(58)【調査した分野】(Int.Cl.,DB名)
少なくとも0.25重量%の、全炭素として表される、ポリカルボン酸+相当するカルボキシレ−トの含有率(C)を示すことを特徴とする、請求項1または2のいずれか一項に記載される沈澱シリカ。
用いられる前記メチルグルタル酸の一部またはすべてが、酸無水物、エステル、アルカリ金属塩(カルボキシレ−ト)またはアンモニウム塩(カルボキシレ−ト)形態にある、請求項8〜12のいずれか一項に記載される方法。

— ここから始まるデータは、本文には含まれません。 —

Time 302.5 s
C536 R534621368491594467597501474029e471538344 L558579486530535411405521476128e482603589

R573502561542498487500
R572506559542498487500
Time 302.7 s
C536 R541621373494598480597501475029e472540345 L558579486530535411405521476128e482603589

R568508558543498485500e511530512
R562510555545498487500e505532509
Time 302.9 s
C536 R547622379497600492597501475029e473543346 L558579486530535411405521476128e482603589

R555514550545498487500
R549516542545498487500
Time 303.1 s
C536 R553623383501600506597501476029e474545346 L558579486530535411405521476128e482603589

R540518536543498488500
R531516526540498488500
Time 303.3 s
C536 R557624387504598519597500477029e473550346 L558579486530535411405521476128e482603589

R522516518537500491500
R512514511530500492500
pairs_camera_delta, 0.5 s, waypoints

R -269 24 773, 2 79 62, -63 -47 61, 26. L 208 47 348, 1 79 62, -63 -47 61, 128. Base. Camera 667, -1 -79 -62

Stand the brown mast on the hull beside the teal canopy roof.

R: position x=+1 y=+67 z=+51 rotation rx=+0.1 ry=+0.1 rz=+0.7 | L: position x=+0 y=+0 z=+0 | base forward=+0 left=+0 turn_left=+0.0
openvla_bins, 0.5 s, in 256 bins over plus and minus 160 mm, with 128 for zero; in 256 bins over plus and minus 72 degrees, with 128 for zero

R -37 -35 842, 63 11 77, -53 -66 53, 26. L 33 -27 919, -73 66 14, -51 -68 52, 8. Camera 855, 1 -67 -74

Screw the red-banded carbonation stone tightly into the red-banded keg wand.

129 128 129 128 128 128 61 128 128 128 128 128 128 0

請求項1〜7のいずれか一項に記載されるまたは請求項8〜14のいずれか一項に記載される方法によって得られる沈澱シリカの、エラストマー用の強化充填材としての使用。
請求項1〜7のいずれか一項に記載されるまたは請求項8〜14のいずれか一項に記載される方法によって得られる沈澱シリカの、ポリマー組成物での前記組成物の粘度を下げるための使用。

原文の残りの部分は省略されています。